Я поблагодарил хирурга за помощь, оказанную Михаилу, и приказал отправить его в глубокий тыл.
— Надеюсь, после лечения он вернется в строй, в родную дивизию.
Однако на протяжении всей войны встретиться с Косолаповым мне не довелось.
А с нашей злополучной машиной я и Шевченко встретились под Щиграми, когда дивизия вела здесь оборонительные бои. Впрочем, пожалуй, неверно называть нашу бывалую «эмку» злополучной. После среднего ремонта она служила мне в течение всего 1942 года и побывала в серьезных переплетах во время нашего отхода от Харькова до Волги… Только после волжской битвы я и Шевченко расстались с «эмкой», расстались трогательно, как с испытанным другом, который не раз выручал нас из беды.
Быть может, мы и не бросили бы свою «старушку», но после разгрома гитлеровцев на Волге я получил трофей — новенький «оппель-адмирал», принадлежавший самому Паулюсу. Вот на него мы с адъютантом и пересели, отправив «старушку» в тыл.
…Итак, январские снежные заносы заставили нас перейти к обороне в районе Старые Саввины — Головиновка — Михайловна. Теперь нам понадобились лыжи. В первой половине января в наше распоряжение прибыл один лыжный батальон. Значит, мы получали возможность формировать лыжные диверсионные группы для заброски в тыл противника.

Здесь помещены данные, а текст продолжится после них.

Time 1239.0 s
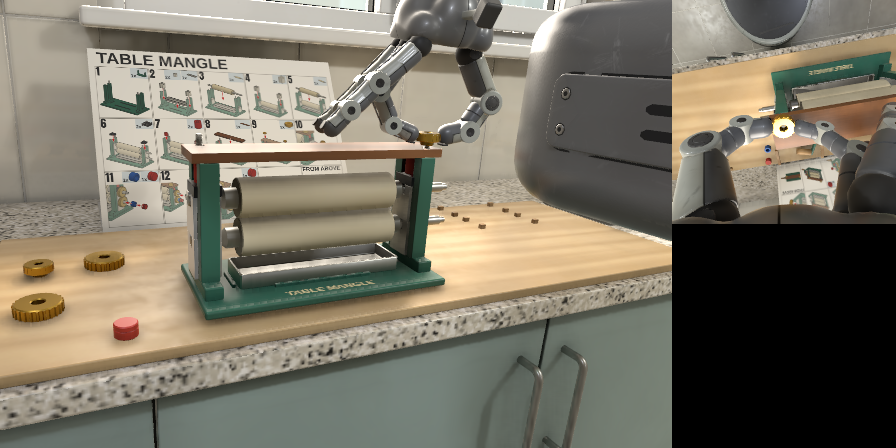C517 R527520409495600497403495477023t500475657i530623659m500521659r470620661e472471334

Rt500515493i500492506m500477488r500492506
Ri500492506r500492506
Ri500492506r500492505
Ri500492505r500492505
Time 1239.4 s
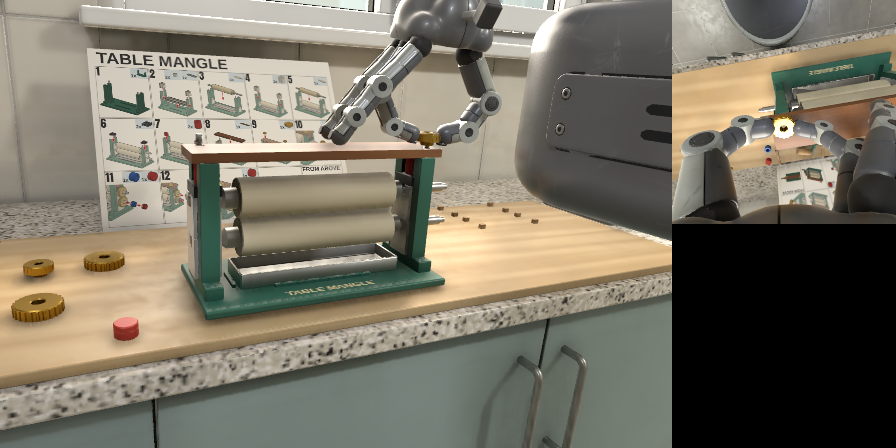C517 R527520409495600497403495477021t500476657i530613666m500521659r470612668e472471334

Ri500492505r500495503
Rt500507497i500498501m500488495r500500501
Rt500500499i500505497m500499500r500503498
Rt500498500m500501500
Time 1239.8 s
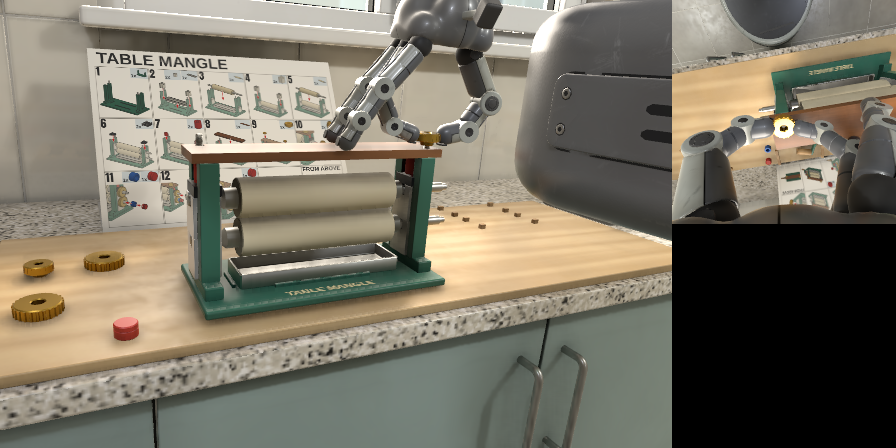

Впрочем, ближе познакомившись с нашими лыжниками, мы огорчились. Дело в том, что эти лыжники не умели… ходить на лыжах.
Батальон был сформирован в самом срочном порядке, и никто из этих штатских товарищей ранее не помышлял, что в годину суровых испытаний ему придется иметь дело с лыжами.
Не могу сказать, чтобы меня разочаровал личный состав батальона; нет, эти молодые советские патриоты горели ненавистью к врагу и рвались в бой. Однако было похоже, что они недопонимали одной простой истины: воюют не только отвагой — необходимо еще и умение.
Тут мне вспомнился наш довоенный Осоавиахим, ныне преобразованный в ДОСААФ. Какие большие дела совершила эта массовая организация! Именно благодаря ей многие тысячи молодых воинов, впервые прибывших на фронт, умели обращаться с оружием, окапываться, делать перебежки, прыгать с парашютом и даже подрывать танки врага. Благодаря ей были сохранены к боях тысячи молодых жизней.
Я обратился к генералу Подласу с просьбой, чтобы для нашей разведки, штурмовых групп и групп истребителей в дивизию прислали несколько сот пар лыж. Он ответил:
— Хорошо. Дело очень важное. Лыжи получите через пару дней.
Мы получили их даже раньше, и, имея временную передышку, все офицеры штаба, политотдела, командиры и политработники полковых батальонов, рот, взводов — все принялись осваивать лыжное дело, чтобы обучить ему весь личный состав дивизии.
Великое дело — спорт; молодые воины, которые еще недавно, в условиях мирной жизни, увлекались футбо лом,волейболом, бегом, плаванием, коньками, теперь легко, без особых усилий становились отличными лыжниками.